Если убийца, как предполагается, имеет доступ к закрытой следственной информации и может познакомиться с показаниями некоей Евгении Кручининой, значит, отправляя Женю в Хабаровск, Грушин посылает ее прямиком к волку в зубы. Потому что следующие преступления, по логике вещей, должны совершиться именно в Хабаровске. Значит, и убийца отправится туда же!
Если еще не отправился. А поскольку сгустки адской тьмы обладают способностью пронизывать сознание человека и завладевать его мыслями, вполне возможно, что убийца уже в курсе планов Жени. И если он не встретит ее в аэропорту, это будет даже странно!
* * *
«Жизнь – это, конечно, тюрьма. И все мы подобны приговоренным к казни. Отличаемся друг от друга только удобством камер и длиной срока, оставшегося до того момента, как рука Великого Палача выбьет из-под ног табурет или спустит курок револьвера, приставленного к нашему виску».
Из дневника убийцы
* * *
«…Особенно страшен так называемый «пурба» – заколдованный кинжал, который приносит своему владельцу смерть. Причем совершенно необязательно, чтобы жертва держала этот кинжал в своем доме: «пурба» может таинственным образом перемещаться в пространстве и поразить намеченную цель прямо на улице. Чаще, правда, обреченному кинжал дарят или хитроумными способами заставляют кинжал приобрести. Какое-то время оружие ведет себя безупречно, но вдруг, словно повинуясь неслышному внушению, срывается со своего места и поражает несчастного владельца прямо в сердце. Иногда все происходит в присутствии очевидцев, которые после этого переживают сильнейший шок, а их рассказам никто не верит. Кроме того, вынуть подобный кинжал из раны необычайно трудно, а иногда он еще и поражает того, кто осмеливается притронуться к рукоятке, чтобы извлечь кинжал из тела жертвы».
Женя свернула газету и некоторое время посидела с закрытыми глазами. Да… жуть! Надо бы позвонить из Хабаровска Грушину и спросить, не фигурирует ли в деле Неборсина какой-нибудь саморежущий кинжал. Глупости, там даже самостреляющий пистолет не фигурирует, потому что Женя своими глазами видела того, кто нажал на спуск.

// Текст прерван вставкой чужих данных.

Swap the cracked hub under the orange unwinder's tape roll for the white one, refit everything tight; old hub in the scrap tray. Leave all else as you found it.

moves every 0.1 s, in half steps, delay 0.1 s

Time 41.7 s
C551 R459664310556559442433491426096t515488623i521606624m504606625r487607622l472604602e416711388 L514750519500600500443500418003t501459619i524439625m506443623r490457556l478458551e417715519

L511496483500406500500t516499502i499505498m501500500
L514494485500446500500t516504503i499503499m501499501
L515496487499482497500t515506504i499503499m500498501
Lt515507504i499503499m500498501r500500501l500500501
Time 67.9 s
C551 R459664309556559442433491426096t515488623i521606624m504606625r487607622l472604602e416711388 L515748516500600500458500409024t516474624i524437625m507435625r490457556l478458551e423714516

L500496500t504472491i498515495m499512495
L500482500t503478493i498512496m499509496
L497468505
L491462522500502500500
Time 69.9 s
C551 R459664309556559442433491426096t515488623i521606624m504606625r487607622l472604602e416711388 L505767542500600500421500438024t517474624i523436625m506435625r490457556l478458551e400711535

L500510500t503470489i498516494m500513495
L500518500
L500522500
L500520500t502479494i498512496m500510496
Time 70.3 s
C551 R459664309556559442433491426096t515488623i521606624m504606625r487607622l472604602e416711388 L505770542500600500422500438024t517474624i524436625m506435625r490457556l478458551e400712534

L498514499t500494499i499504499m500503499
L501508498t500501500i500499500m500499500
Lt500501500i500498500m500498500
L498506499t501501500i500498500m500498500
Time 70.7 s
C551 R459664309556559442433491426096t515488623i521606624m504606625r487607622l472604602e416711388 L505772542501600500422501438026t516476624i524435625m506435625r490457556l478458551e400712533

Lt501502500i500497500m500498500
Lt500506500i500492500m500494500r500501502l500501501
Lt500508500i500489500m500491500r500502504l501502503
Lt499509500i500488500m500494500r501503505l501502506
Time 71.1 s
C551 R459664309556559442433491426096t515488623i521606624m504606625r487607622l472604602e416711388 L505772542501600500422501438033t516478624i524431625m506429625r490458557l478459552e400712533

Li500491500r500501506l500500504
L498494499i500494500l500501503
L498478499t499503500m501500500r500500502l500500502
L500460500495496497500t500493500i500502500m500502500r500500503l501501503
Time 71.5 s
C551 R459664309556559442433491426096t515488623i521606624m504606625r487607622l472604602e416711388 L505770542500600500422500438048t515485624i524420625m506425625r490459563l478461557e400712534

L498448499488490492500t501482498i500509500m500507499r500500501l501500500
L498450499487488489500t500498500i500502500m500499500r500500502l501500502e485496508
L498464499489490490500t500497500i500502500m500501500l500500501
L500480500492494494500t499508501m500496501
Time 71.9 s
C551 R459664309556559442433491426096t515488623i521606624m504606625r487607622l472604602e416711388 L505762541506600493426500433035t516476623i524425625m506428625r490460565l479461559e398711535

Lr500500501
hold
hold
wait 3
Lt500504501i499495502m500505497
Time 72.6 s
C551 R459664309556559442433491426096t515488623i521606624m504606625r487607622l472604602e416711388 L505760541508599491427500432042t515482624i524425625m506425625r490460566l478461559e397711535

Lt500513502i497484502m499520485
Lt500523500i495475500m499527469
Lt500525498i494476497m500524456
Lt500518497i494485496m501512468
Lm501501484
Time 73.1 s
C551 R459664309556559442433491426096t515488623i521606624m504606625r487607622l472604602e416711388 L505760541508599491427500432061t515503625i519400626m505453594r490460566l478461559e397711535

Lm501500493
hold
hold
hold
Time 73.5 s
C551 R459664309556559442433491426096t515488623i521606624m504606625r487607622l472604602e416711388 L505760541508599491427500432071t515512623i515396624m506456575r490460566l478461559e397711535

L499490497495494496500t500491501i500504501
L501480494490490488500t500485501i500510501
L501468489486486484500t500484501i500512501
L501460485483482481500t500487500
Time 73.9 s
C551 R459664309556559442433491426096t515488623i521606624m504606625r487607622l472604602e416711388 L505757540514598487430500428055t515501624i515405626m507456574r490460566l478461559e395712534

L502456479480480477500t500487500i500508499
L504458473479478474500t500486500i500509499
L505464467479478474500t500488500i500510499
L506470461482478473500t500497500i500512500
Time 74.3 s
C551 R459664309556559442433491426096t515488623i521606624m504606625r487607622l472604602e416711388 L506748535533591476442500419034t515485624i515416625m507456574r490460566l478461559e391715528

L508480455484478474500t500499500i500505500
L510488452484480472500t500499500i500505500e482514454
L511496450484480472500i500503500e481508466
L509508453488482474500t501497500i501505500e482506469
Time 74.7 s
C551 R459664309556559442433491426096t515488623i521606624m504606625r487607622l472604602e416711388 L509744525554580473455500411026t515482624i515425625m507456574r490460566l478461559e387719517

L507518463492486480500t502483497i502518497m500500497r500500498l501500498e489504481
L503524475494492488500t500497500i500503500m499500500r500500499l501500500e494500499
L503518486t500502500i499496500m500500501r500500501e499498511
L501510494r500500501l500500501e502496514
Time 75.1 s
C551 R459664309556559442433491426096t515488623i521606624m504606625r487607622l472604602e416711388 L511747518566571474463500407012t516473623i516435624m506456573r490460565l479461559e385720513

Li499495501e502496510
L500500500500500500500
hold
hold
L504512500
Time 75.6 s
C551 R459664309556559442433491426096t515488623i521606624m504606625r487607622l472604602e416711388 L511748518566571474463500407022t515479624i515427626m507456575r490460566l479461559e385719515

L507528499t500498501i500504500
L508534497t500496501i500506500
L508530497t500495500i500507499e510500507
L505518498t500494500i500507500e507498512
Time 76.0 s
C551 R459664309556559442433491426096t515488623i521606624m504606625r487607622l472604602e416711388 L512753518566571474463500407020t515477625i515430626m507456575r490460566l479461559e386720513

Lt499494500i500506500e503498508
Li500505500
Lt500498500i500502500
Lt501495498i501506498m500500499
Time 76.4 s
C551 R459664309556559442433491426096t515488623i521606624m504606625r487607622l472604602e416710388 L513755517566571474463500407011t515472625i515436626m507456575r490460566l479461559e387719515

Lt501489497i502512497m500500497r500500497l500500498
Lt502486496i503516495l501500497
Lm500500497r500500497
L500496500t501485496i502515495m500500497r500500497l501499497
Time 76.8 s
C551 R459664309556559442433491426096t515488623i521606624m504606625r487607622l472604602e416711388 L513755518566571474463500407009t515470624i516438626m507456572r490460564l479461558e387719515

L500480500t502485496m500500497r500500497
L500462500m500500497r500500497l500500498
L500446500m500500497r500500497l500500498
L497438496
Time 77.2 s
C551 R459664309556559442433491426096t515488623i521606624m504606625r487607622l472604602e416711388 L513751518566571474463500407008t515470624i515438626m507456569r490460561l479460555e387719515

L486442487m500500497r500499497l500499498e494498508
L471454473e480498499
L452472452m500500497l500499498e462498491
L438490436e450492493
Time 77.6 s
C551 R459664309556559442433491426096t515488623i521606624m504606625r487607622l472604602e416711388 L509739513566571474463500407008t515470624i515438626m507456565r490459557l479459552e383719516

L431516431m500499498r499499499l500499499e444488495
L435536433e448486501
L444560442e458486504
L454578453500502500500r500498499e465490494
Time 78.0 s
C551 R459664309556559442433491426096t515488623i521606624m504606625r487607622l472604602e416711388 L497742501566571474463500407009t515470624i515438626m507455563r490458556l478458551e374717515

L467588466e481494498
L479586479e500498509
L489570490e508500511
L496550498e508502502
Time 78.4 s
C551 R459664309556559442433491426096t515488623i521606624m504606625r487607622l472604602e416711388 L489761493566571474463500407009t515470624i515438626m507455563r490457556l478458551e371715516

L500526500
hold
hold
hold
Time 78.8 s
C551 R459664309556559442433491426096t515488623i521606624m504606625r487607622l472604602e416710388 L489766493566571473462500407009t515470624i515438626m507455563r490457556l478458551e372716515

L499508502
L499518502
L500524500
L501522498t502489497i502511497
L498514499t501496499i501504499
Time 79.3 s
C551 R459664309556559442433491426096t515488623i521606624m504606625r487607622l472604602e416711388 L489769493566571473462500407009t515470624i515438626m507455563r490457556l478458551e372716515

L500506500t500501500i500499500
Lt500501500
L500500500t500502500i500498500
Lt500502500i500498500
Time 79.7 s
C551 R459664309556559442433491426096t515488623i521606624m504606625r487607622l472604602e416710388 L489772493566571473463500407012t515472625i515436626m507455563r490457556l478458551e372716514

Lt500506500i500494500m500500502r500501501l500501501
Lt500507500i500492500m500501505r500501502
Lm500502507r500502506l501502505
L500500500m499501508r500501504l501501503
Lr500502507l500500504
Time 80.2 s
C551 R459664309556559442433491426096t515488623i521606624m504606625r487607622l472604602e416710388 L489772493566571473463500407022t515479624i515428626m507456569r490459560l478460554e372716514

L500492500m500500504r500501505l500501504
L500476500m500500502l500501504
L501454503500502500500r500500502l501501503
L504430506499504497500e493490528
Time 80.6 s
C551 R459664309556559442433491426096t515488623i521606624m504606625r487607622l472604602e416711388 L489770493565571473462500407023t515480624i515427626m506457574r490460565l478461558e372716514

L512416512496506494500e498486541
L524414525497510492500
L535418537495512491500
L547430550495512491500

Секундочку! Она невольно вздрогнула. Это не совсем так. Она не видела, как в Неборсина стреляли. И Гуляков не видел. Гуляков, кстати, упоминал, что и звука выстрела не слышал.
Так… Женя торопливо открыла портфель. Вот ксерокопия с показаний Гулякова. Пробежала глазами размазанные строчки.
Спал на обочине, в кустах, услышал шорох травы – шаги. Потом остановился «Мерседес». Высокий седой человек наклонился, и водитель, вздрогнув, привалился к дверце. Незнакомец неторопливо отошел, так сказать, исчез из глаз. Гуляков продолжал сидеть в своей засаде, еще не совсем очухавшись от сна. Рядом притормозил «Форд». Водитель вышел, заглянул в кабину и ринулся прочь. «Форд» уехал. Тогда Гуляков, почуяв неладное, подполз к «Мерседесу» и осторожно заглянул. Увидел Неборсина с окровавленной головой и опрометью ринулся в кусты.